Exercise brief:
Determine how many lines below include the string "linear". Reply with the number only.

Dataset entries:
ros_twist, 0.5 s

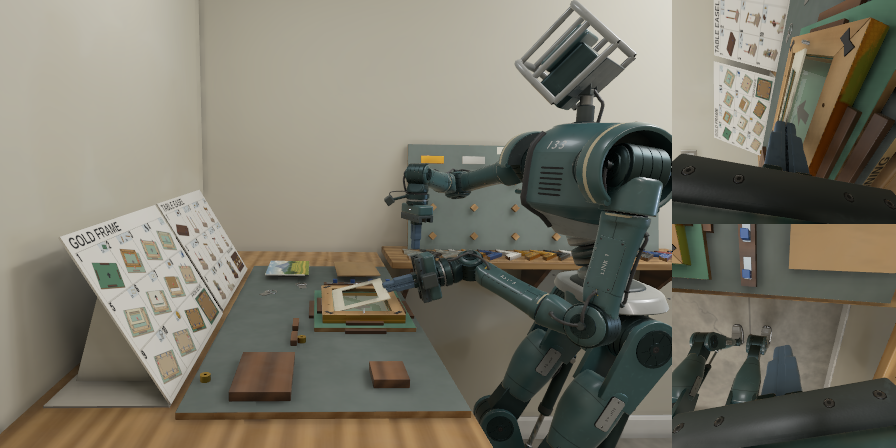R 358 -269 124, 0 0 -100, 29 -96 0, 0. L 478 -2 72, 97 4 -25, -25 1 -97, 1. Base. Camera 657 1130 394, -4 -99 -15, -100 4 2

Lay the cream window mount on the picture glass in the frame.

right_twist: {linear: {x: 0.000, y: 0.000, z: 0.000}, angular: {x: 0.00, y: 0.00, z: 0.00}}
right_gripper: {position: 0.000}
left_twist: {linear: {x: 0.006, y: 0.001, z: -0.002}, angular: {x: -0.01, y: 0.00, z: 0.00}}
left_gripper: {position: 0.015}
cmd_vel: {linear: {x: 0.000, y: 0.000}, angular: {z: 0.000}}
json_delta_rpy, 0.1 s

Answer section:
3